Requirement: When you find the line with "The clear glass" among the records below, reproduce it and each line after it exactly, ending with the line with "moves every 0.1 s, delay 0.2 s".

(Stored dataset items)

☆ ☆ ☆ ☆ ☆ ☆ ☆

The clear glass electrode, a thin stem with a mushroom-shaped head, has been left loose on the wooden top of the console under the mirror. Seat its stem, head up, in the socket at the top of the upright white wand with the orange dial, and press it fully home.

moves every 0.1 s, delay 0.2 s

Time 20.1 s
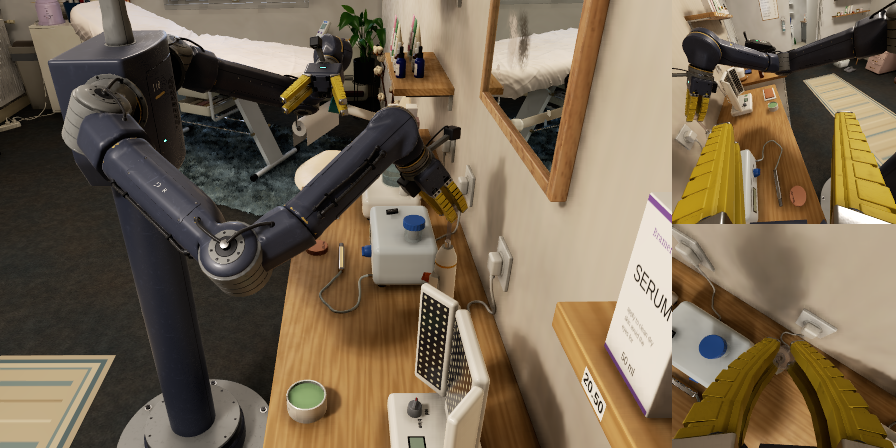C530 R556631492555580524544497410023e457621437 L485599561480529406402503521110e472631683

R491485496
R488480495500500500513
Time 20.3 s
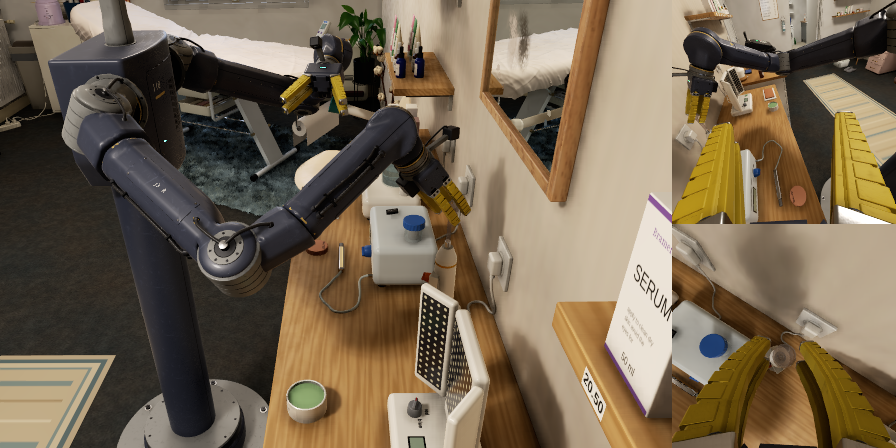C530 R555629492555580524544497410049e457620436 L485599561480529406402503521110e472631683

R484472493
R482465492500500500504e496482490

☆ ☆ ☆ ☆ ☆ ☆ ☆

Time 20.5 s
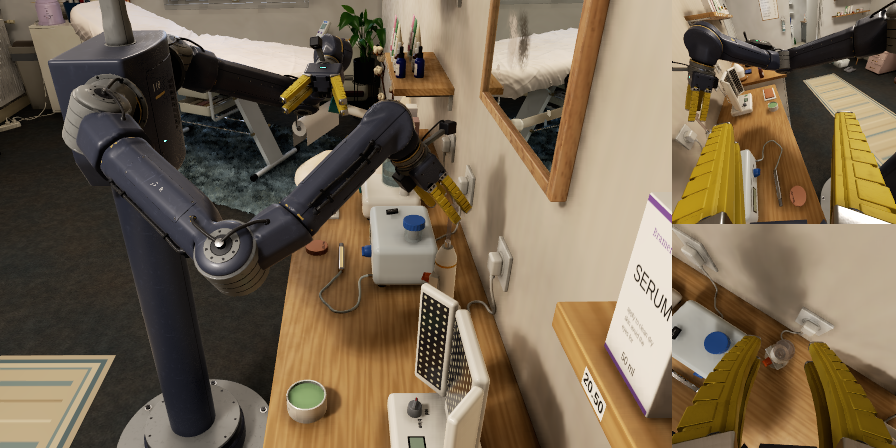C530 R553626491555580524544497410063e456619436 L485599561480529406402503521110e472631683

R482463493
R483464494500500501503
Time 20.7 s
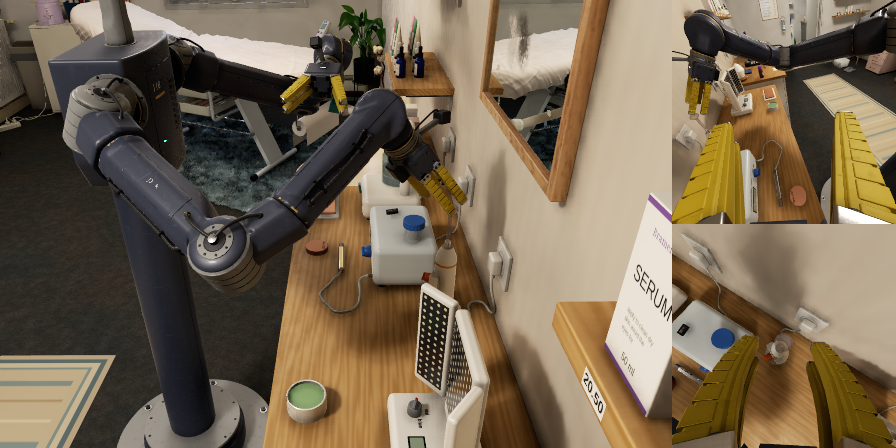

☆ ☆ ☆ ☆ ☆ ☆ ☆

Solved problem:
The clear glass electrode, a thin stem with a mushroom-shaped head, has been left loose on the wooden top of the console under the mirror. Seat its stem, head up, in the socket at the top of the upright white wand with the orange dial, and press it fully home.

moves every 0.1 s, delay 0.2 s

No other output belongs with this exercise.